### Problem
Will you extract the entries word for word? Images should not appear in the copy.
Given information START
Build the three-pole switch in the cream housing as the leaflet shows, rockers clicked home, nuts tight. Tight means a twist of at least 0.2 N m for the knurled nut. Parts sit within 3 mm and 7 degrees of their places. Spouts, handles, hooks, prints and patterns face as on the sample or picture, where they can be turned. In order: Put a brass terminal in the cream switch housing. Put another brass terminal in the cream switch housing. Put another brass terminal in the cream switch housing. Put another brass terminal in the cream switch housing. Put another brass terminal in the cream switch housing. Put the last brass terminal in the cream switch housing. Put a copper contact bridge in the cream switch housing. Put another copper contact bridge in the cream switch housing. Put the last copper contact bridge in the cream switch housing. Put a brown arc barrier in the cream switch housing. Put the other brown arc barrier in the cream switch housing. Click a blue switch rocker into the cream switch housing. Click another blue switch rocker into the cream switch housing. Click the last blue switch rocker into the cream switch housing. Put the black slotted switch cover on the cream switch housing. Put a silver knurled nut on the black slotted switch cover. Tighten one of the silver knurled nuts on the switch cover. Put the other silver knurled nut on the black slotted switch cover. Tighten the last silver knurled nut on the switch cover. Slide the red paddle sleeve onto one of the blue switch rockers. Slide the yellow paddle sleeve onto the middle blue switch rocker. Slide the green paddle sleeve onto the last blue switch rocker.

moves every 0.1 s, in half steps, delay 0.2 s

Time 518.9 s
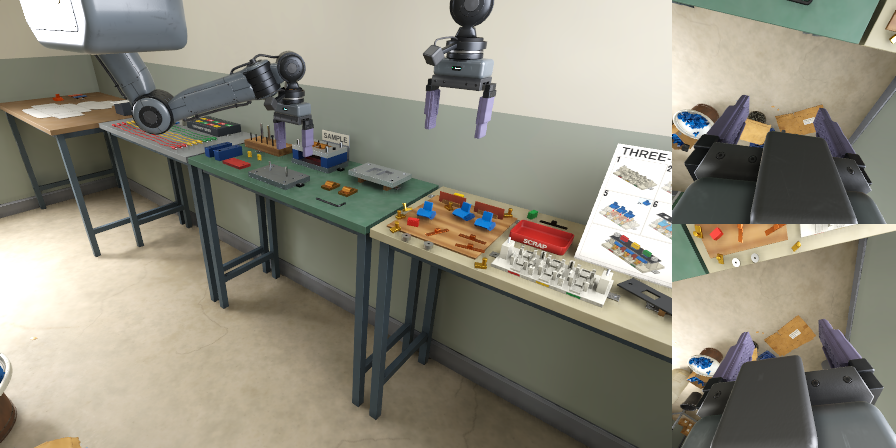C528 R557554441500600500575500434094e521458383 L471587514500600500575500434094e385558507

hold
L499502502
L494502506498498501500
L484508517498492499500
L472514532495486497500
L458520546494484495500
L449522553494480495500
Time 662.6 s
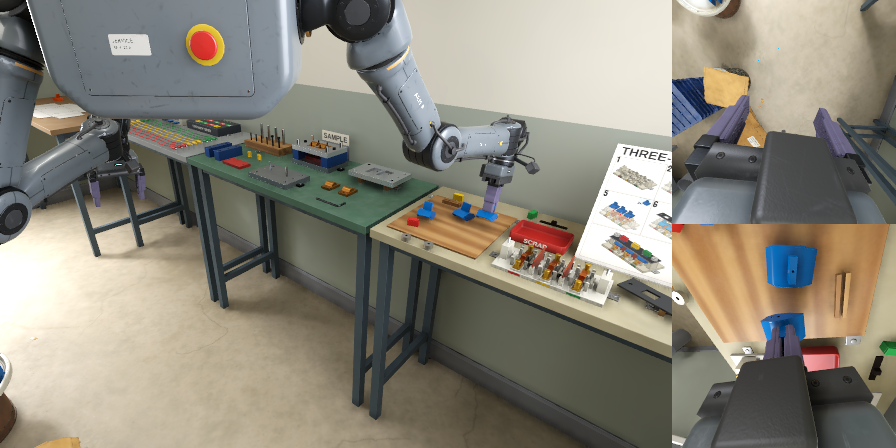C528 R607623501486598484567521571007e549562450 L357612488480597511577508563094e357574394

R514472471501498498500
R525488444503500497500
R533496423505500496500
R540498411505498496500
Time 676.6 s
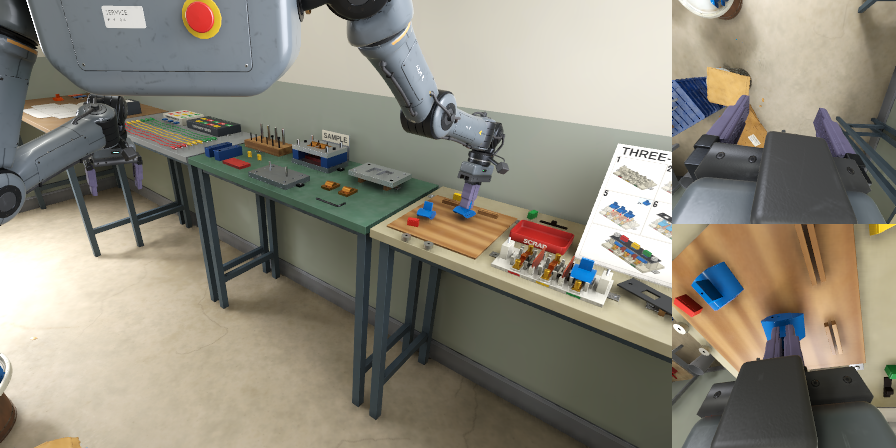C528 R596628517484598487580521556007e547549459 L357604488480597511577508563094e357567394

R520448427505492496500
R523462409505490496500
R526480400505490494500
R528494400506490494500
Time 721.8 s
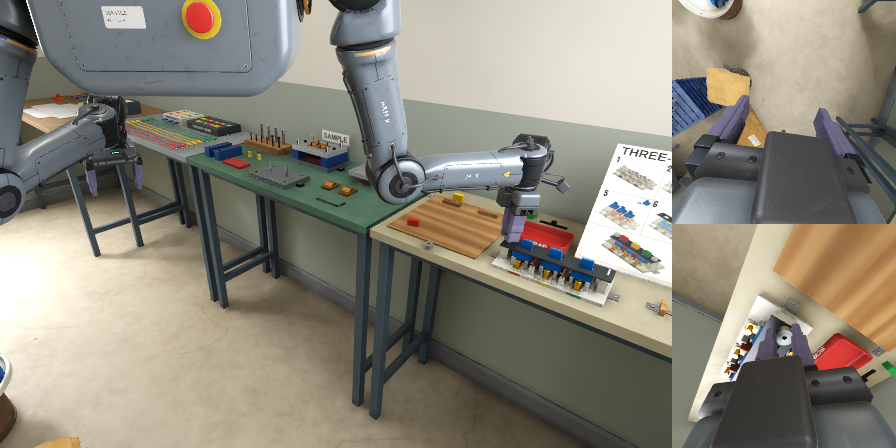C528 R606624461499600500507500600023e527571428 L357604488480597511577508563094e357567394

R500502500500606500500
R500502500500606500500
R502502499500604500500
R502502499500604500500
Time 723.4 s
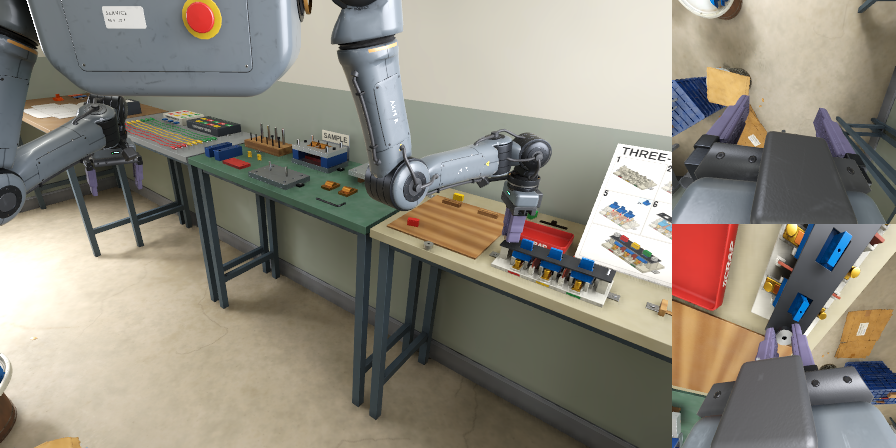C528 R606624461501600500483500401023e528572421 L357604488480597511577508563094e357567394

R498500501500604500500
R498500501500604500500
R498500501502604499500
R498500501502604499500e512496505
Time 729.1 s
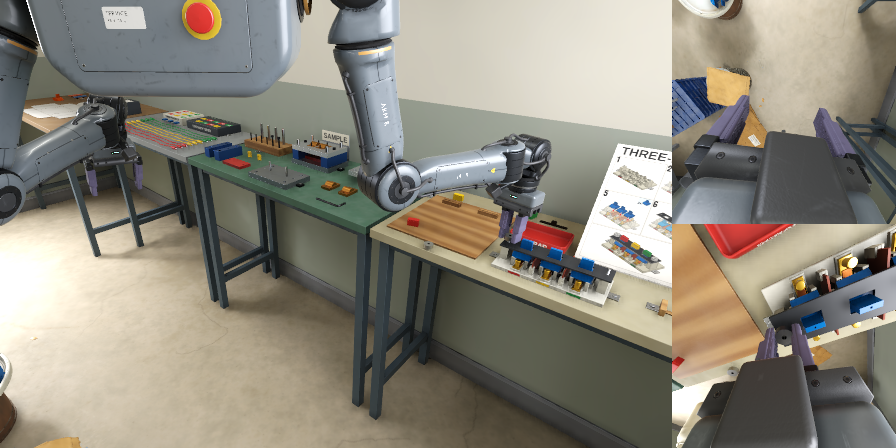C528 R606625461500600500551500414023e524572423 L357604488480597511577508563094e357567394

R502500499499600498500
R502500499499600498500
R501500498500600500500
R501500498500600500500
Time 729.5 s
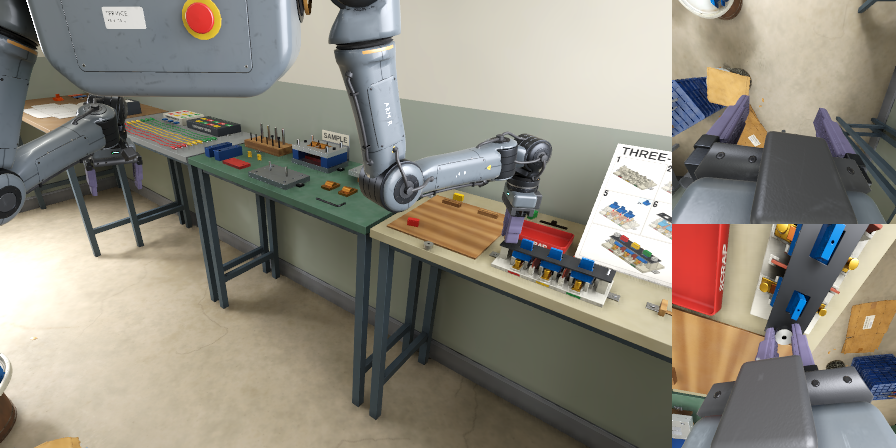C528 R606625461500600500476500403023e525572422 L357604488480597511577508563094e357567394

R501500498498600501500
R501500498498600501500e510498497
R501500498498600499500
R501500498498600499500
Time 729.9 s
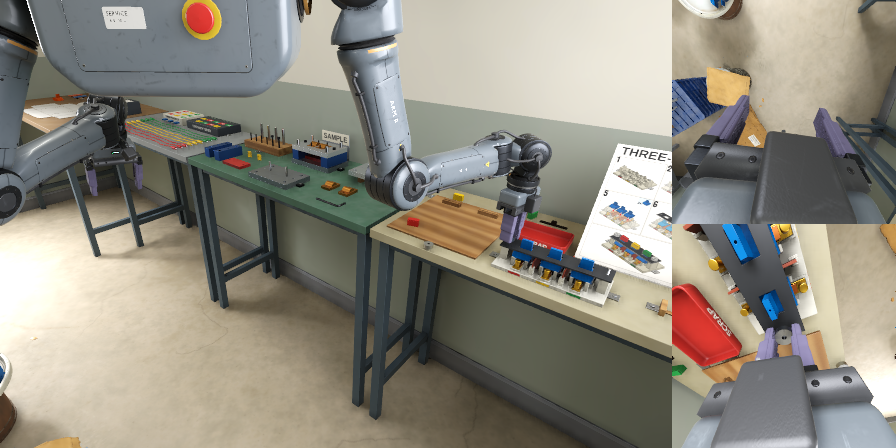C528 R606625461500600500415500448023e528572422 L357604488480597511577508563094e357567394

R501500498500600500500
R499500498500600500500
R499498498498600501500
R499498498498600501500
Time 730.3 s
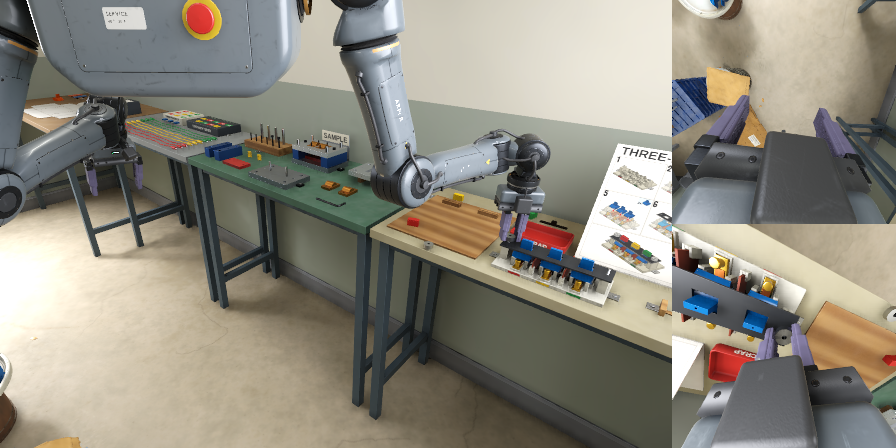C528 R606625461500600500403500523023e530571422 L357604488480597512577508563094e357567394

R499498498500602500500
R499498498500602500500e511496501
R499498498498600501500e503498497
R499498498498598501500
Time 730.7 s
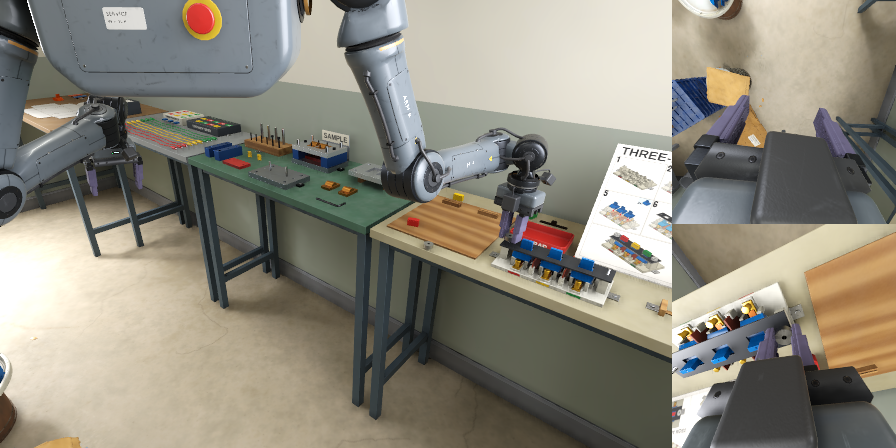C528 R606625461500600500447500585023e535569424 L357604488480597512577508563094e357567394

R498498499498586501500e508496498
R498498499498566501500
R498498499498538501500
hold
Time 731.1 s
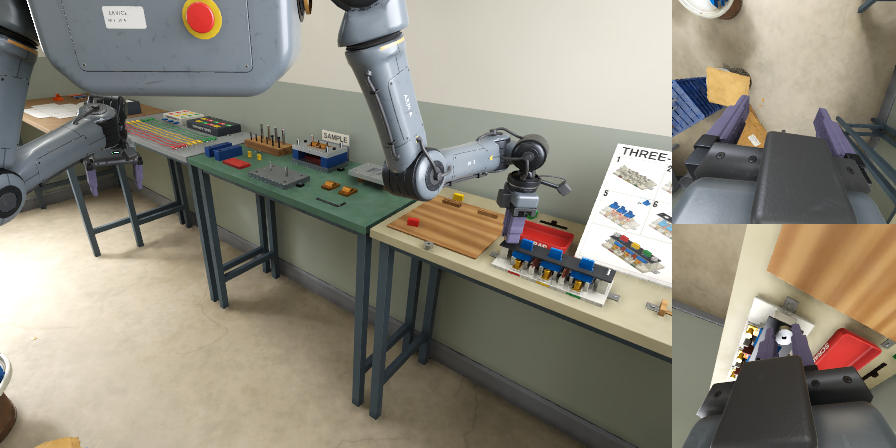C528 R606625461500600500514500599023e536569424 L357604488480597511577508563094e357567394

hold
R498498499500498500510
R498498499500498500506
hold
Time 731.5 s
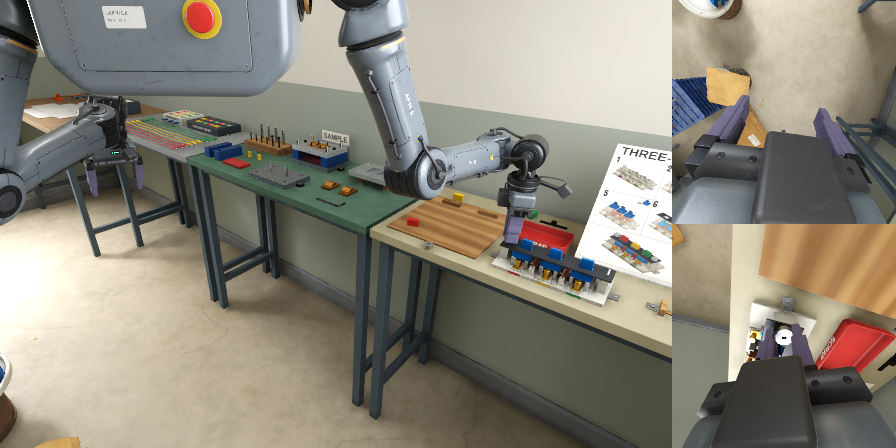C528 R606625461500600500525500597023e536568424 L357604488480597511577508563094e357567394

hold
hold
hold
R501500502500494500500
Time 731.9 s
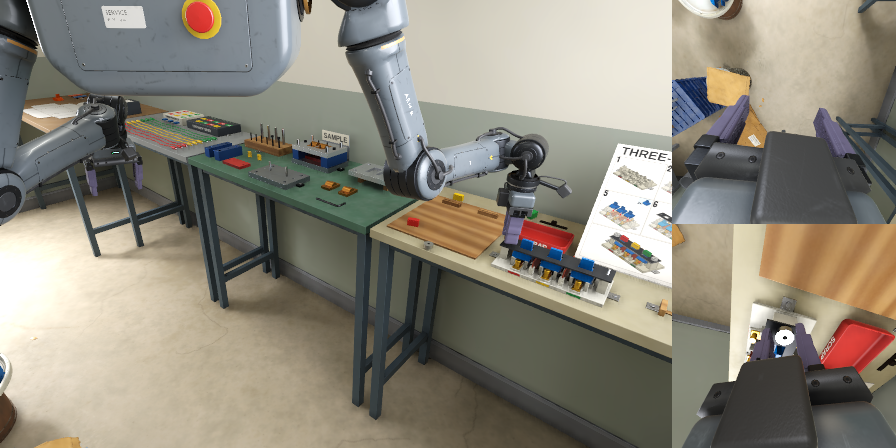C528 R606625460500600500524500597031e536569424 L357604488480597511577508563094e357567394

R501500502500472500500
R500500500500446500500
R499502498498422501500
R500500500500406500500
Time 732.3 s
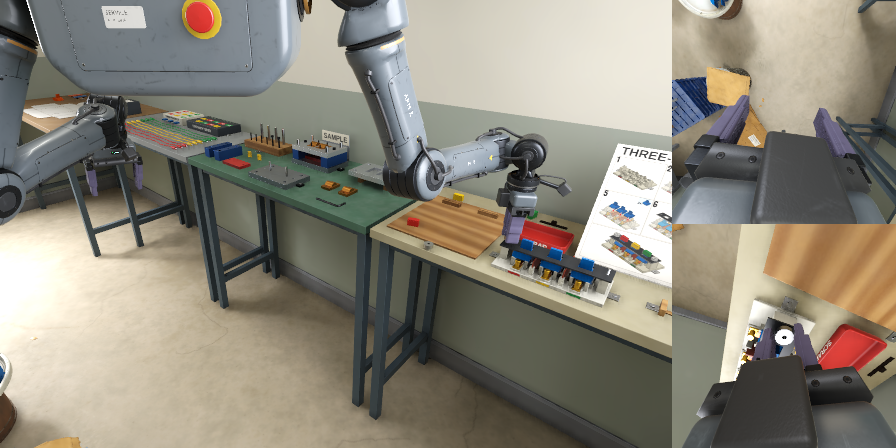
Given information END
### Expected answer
Build the three-pole switch in the cream housing as the leaflet shows, rockers clicked home, nuts tight. Tight means a twist of at least 0.2 N m for the knurled nut. Parts sit within 3 mm and 7 degrees of their places. Spouts, handles, hooks, prints and patterns face as on the sample or picture, where they can be turned. In order: Put a brass terminal in the cream switch housing. Put another brass terminal in the cream switch housing. Put another brass terminal in the cream switch housing. Put another brass terminal in the cream switch housing. Put another brass terminal in the cream switch housing. Put the last brass terminal in the cream switch housing. Put a copper contact bridge in the cream switch housing. Put another copper contact bridge in the cream switch housing. Put the last copper contact bridge in the cream switch housing. Put a brown arc barrier in the cream switch housing. Put the other brown arc barrier in the cream switch housing. Click a blue switch rocker into the cream switch housing. Click another blue switch rocker into the cream switch housing. Click the last blue switch rocker into the cream switch housing. Put the black slotted switch cover on the cream switch housing. Put a silver knurled nut on the black slotted switch cover. Tighten one of the silver knurled nuts on the switch cover. Put the other silver knurled nut on the black slotted switch cover. Tighten the last silver knurled nut on the switch cover. Slide the red paddle sleeve onto one of the blue switch rockers. Slide the yellow paddle sleeve onto the middle blue switch rocker. Slide the green paddle sleeve onto the last blue switch rocker.

moves every 0.1 s, in half steps, delay 0.2 s

Time 518.9 s
C528 R557554441500600500575500434094e521458383 L471587514500600500575500434094e385558507

hold
L499502502
L494502506498498501500
L484508517498492499500
L472514532495486497500
L458520546494484495500
L449522553494480495500
Time 662.6 s
C528 R607623501486598484567521571007e549562450 L357612488480597511577508563094e357574394

R514472471501498498500
R525488444503500497500
R533496423505500496500
R540498411505498496500
Time 676.6 s
C528 R596628517484598487580521556007e547549459 L357604488480597511577508563094e357567394

R520448427505492496500
R523462409505490496500
R526480400505490494500
R528494400506490494500
Time 721.8 s
C528 R606624461499600500507500600023e527571428 L357604488480597511577508563094e357567394

R500502500500606500500
R500502500500606500500
R502502499500604500500
R502502499500604500500
Time 723.4 s
C528 R606624461501600500483500401023e528572421 L357604488480597511577508563094e357567394

R498500501500604500500
R498500501500604500500
R498500501502604499500
R498500501502604499500e512496505
Time 729.1 s
C528 R606625461500600500551500414023e524572423 L357604488480597511577508563094e357567394

R502500499499600498500
R502500499499600498500
R501500498500600500500
R501500498500600500500
Time 729.5 s
C528 R606625461500600500476500403023e525572422 L357604488480597511577508563094e357567394

R501500498498600501500
R501500498498600501500e510498497
R501500498498600499500
R501500498498600499500
Time 729.9 s
C528 R606625461500600500415500448023e528572422 L357604488480597511577508563094e357567394

R501500498500600500500
R499500498500600500500
R499498498498600501500
R499498498498600501500
Time 730.3 s
C528 R606625461500600500403500523023e530571422 L357604488480597512577508563094e357567394

R499498498500602500500
R499498498500602500500e511496501
R499498498498600501500e503498497
R499498498498598501500
Time 730.7 s
C528 R606625461500600500447500585023e535569424 L357604488480597512577508563094e357567394

R498498499498586501500e508496498
R498498499498566501500
R498498499498538501500
hold
Time 731.1 s
C528 R606625461500600500514500599023e536569424 L357604488480597511577508563094e357567394

hold
R498498499500498500510
R498498499500498500506
hold
Time 731.5 s
C528 R606625461500600500525500597023e536568424 L357604488480597511577508563094e357567394

hold
hold
hold
R501500502500494500500
Time 731.9 s
C528 R606625460500600500524500597031e536569424 L357604488480597511577508563094e357567394

R501500502500472500500
R500500500500446500500
R499502498498422501500
R500500500500406500500
Time 732.3 s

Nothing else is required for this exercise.